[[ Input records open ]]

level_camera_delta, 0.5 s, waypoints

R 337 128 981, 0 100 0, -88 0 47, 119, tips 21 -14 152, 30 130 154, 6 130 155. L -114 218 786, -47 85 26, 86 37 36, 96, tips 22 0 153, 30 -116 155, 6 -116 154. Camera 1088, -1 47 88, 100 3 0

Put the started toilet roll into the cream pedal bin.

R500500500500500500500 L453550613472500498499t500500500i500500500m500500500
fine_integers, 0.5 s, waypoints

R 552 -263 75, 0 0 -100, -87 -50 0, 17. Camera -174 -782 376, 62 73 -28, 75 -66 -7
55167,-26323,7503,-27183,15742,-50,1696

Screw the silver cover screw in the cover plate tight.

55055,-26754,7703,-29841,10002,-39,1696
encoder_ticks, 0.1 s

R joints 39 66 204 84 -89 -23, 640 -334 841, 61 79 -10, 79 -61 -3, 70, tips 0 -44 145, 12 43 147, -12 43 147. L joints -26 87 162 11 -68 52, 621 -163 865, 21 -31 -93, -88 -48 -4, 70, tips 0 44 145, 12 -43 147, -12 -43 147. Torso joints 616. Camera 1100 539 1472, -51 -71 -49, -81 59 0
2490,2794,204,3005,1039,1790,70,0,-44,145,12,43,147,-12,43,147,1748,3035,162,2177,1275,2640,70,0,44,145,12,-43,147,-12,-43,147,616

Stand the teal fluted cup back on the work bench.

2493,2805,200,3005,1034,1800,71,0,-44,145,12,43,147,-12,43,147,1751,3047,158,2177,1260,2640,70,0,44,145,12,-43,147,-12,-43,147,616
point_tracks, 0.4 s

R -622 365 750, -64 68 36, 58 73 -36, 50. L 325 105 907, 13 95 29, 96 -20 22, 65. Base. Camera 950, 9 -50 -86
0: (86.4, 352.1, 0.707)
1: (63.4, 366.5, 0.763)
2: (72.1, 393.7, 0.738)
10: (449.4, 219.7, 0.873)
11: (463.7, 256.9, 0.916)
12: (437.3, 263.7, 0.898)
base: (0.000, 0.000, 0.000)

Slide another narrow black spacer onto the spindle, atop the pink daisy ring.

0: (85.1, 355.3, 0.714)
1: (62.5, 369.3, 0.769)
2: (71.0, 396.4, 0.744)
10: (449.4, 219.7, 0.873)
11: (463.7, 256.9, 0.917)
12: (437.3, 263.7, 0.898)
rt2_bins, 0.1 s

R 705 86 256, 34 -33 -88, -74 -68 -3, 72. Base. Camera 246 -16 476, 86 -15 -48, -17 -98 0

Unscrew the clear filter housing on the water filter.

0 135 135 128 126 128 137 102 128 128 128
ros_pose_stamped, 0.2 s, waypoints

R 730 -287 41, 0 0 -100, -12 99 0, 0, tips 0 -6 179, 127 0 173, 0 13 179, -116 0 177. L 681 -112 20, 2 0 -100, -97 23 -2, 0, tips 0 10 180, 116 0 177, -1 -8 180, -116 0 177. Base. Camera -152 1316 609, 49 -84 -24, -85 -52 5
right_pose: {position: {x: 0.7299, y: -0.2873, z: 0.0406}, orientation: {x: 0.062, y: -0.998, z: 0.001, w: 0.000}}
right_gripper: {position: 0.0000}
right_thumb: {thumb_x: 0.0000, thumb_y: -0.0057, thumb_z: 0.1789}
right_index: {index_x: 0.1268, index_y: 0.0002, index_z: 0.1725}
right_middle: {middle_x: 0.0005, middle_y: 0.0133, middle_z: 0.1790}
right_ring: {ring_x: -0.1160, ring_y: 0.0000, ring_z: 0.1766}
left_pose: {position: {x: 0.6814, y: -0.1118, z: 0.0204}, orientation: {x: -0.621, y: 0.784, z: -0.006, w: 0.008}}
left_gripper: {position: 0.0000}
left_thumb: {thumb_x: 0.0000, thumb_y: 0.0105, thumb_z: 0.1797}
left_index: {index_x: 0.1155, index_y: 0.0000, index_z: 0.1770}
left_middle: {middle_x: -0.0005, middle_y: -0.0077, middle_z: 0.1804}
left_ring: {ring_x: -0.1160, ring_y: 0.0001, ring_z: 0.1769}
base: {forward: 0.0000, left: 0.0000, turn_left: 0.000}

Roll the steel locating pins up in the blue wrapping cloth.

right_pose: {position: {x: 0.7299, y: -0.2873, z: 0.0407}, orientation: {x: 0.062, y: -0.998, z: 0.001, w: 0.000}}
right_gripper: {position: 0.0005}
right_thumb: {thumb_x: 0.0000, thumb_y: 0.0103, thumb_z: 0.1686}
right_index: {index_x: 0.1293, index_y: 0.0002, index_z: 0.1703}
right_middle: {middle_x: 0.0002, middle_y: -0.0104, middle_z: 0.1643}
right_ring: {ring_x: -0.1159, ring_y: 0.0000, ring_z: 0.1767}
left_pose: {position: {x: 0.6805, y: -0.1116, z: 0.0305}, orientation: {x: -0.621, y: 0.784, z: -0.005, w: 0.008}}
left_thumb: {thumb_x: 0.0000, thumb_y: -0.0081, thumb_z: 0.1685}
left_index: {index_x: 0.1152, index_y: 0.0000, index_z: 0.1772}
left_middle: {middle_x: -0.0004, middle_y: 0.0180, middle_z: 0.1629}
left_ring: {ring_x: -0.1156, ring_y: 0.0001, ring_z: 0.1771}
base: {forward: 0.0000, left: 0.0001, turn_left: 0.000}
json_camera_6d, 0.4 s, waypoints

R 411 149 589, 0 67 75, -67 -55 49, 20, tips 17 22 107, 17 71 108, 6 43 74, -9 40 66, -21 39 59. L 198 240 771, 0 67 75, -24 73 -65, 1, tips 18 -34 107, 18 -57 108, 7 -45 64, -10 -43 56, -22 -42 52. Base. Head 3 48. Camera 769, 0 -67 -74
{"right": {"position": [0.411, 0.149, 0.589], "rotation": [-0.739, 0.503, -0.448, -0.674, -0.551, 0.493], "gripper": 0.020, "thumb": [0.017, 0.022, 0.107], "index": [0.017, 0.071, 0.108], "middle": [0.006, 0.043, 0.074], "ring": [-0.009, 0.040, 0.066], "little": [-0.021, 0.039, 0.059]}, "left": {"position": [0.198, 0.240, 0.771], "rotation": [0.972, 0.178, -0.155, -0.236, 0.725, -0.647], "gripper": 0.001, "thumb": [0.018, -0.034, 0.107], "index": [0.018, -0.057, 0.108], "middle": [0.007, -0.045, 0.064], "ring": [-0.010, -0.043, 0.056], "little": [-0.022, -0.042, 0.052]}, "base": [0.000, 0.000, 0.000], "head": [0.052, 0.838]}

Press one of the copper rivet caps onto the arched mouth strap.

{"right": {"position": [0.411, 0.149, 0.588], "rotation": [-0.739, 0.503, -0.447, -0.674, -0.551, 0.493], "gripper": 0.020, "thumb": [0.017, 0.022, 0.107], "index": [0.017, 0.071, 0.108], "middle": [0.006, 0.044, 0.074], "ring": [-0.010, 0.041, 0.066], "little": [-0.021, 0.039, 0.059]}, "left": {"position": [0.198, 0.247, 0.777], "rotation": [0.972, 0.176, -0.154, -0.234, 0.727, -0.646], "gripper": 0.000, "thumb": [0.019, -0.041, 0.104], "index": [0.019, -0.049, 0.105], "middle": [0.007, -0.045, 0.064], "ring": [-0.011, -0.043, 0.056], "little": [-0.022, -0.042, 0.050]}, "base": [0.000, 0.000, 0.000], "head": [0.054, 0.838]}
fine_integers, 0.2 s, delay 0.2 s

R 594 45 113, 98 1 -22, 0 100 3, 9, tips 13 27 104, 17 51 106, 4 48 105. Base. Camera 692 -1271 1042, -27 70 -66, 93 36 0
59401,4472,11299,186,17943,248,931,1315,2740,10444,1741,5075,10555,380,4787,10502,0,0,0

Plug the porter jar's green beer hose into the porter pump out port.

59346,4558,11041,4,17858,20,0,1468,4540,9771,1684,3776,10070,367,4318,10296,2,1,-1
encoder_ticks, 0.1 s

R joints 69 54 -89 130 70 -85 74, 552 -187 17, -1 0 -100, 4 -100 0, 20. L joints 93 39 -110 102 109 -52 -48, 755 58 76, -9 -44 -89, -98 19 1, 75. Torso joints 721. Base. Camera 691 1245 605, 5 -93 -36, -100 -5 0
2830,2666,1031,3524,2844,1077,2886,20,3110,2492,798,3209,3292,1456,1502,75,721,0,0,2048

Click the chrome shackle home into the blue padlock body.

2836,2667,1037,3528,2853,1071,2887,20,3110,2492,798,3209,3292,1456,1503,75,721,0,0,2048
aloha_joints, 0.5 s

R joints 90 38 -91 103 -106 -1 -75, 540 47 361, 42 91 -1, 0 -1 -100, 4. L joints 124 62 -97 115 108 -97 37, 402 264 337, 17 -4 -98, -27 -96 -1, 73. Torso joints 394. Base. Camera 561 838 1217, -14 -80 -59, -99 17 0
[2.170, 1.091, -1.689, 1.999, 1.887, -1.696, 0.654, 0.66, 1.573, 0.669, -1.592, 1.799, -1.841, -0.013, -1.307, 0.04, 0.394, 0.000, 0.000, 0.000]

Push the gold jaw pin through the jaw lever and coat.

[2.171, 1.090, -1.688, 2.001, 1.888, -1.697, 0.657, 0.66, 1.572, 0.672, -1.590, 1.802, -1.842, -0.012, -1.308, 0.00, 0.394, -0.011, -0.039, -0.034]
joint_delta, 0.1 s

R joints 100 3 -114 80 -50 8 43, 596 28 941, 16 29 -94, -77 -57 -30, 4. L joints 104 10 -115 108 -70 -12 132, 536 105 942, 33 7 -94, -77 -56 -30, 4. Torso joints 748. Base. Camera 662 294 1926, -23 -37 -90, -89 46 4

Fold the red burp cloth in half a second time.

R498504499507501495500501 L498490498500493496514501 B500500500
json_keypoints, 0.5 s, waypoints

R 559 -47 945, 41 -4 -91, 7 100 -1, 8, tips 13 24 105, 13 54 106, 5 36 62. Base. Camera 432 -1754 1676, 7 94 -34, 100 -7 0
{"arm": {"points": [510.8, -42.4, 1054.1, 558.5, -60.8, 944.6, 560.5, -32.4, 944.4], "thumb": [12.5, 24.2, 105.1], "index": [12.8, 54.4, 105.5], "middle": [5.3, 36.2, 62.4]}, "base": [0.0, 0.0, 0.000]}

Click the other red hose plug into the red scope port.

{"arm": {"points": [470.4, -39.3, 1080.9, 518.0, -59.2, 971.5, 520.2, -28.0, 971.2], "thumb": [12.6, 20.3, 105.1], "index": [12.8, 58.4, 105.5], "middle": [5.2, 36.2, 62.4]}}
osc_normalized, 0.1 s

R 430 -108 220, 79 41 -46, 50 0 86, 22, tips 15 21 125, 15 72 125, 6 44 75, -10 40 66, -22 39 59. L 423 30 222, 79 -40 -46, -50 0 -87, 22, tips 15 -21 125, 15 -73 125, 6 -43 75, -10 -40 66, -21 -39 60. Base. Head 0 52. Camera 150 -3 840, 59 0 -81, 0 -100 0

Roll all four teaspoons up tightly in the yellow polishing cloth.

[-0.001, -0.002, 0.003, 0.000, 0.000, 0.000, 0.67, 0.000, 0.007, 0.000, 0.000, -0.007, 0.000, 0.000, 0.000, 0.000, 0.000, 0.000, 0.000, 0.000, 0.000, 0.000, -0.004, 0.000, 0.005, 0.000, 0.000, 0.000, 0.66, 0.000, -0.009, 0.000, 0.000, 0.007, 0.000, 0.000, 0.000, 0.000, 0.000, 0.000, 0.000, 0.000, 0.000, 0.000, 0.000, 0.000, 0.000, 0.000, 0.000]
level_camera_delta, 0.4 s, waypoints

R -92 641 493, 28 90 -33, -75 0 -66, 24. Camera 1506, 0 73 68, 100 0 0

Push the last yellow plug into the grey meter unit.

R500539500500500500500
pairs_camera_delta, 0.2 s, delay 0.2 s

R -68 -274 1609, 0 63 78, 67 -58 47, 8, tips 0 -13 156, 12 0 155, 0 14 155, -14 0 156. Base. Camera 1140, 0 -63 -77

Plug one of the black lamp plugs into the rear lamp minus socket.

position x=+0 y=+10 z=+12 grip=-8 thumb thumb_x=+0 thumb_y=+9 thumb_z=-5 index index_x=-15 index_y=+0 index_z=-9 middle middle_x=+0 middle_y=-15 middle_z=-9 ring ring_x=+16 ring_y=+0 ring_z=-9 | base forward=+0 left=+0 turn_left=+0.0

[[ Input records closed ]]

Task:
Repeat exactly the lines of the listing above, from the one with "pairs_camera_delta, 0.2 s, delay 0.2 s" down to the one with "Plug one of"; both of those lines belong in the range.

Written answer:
pairs_camera_delta, 0.2 s, delay 0.2 s

R -68 -274 1609, 0 63 78, 67 -58 47, 8, tips 0 -13 156, 12 0 155, 0 14 155, -14 0 156. Base. Camera 1140, 0 -63 -77

Plug one of the black lamp plugs into the rear lamp minus socket.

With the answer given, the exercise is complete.